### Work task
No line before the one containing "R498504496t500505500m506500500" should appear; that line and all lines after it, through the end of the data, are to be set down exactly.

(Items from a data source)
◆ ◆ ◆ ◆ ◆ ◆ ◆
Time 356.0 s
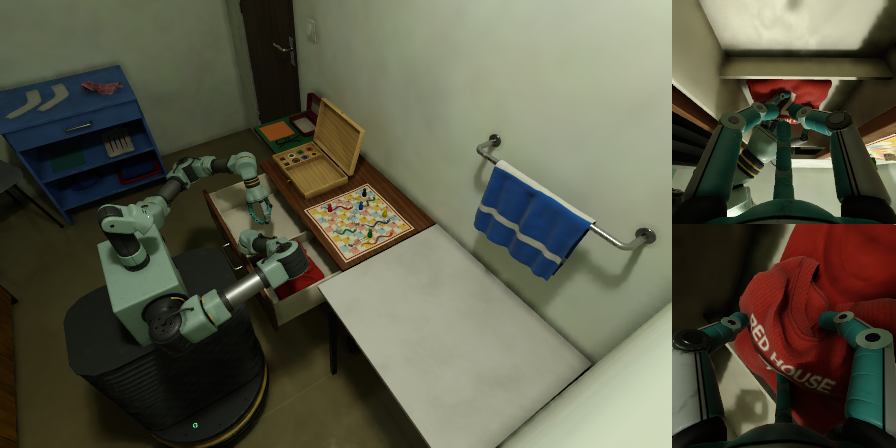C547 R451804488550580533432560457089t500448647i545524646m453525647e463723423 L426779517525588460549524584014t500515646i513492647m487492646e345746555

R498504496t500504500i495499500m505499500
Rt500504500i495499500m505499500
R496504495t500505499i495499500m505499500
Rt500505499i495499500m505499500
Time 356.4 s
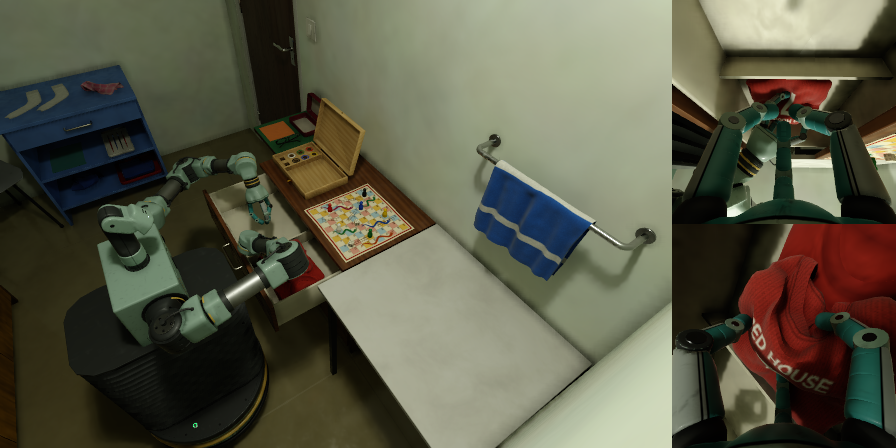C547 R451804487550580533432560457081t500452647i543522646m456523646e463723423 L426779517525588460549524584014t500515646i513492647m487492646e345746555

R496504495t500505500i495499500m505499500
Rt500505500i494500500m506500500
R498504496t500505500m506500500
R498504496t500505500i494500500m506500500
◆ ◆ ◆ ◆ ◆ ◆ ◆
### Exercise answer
R498504496t500505500m506500500
R498504496t500505500i494500500m506500500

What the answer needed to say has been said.